When envisioning robot assistants of the future helping people around the house or in factories, they work as a team with their human partners as fluidly as if they were another person. Since the key to good teamwork is always good communication, we need a way to seamlessly convey desired goals and commands to our robot helpers. Moving towards such a goal, this project looks at the person's muscle activity to inform the robot about how it should move to best assist the person while they collaborate. By using the muscles already involved in performing the task, the robot could almost become like an extension of yourself that can be controlled intuitively.

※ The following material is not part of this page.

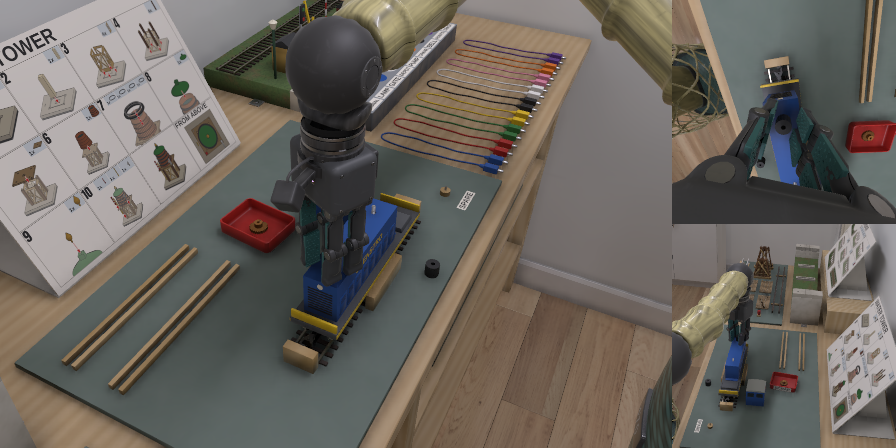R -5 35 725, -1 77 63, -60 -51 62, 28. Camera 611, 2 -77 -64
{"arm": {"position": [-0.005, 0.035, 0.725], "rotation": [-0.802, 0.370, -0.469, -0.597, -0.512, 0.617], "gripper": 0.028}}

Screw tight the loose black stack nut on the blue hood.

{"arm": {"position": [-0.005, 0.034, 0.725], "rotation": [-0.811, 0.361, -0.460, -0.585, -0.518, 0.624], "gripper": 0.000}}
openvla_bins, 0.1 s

This represents a step towards building a vocabulary for communicating with a robot assistant in a more natural way. As we continue to enrich this vocabulary, adding more continuous motion estimation as well as more gestures, the human and robot can accomplish more complex manipulations.

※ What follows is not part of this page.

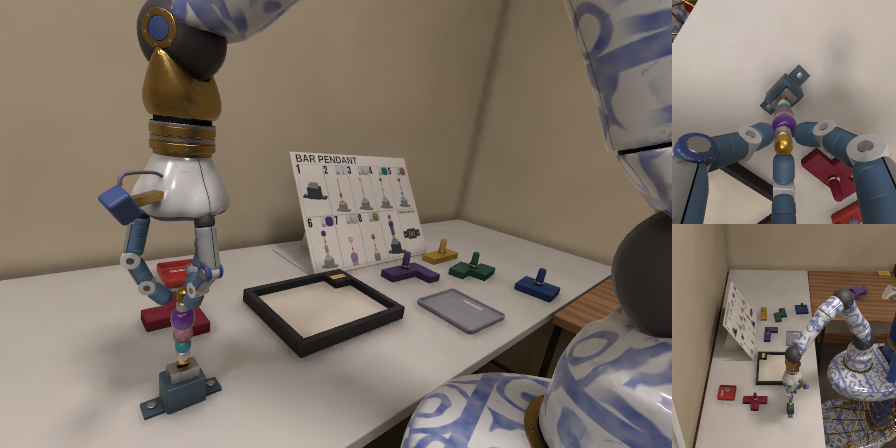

The system monitors biceps and triceps activity using non-invasive EMG sensors. By processing the biceps activity, it can roughly estimate when the person moves their hand up or down so the robot can roughly follow their motions. The person can then tense or relax their arm to control the robot without moving their own hand. In addition, they can make small up or down gestures for finer control over the robot. So rather than model the muscles, limbs, and task to accurately determining the person's pose and infer what the robot should do to help, the system puts the person in command to let them guide the joint behavior and accomplish the task.
MIT News article
Publication at the ICRA 2019 conference
Seamless communication of desired motions and goals is essential for enabling effective physical human-robot collaboration. In such cases, muscle activity measured via surface electromyography (EMG) can provide insight into a person's intentions while minimally distracting from the task. The presented system uses two muscle signals to create a control framework for team lifting tasks in which a human and robot lift an object together. A continuous setpoint algorithm uses biceps activity to estimate changes in the user's hand height, and also allows the user to explicitly adjust the robot by stiffening or relaxing their arm. In addition to this pipeline, a neural network trained only on previous users classifies biceps and triceps activity to detect up or down gestures on a rolling basis; this enables finer control over the robot and expands the feasible workspace. The resulting system is evaluated by 10 untrained subjects performing a variety of team lifting and assembly tasks with rigid and flexible objects.